For more small, real-world tweaks—things I always keep and things I happily skip—have a scroll through my list of Linux tips and tricks.

Just like double-checking your Ubuntu version prevents mismatched dependencies, confirming compatibility matters in other parts of life too. When I’m in the mood for a spontaneous evening and want to see who’s nearby looking for the same no-strings fun, I’ll open PlanCulFacile—its quick location filters and direct messaging make meeting like-minded people as effortless as running lsb_release -a.

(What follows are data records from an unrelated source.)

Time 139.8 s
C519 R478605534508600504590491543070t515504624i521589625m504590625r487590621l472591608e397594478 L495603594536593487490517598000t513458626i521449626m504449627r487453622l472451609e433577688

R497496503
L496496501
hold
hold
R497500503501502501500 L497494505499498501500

When a project or conference takes me down to Rosenberg, Texas and I’m after the same straightforward, no-hassle meet-ups I enjoy back home, I’ll browse Backpage Rosenberg—the city-specific listings and real-time posts mean I can connect with locals quickly without wading through generic dating apps.

My Short Cheat Sheet

  • Full OS name and codename:
    • lsb_release -a
    • cat /etc/os-release
  • Kernel only:
    • uname -r
  • Host info plus OS:
    • hostnamectl
  • Headless hint:
    • cat /etc/issue

Final Take

This stuff seems tiny. It’s not. Knowing your Ubuntu version saves time, saves face, and keeps scripts clean. I check it like I check the weather—fast, often, and before I break something.

If you forget all this, remember one thing: run lsb_release -a. It’s the one I trust when my coffee is still too hot.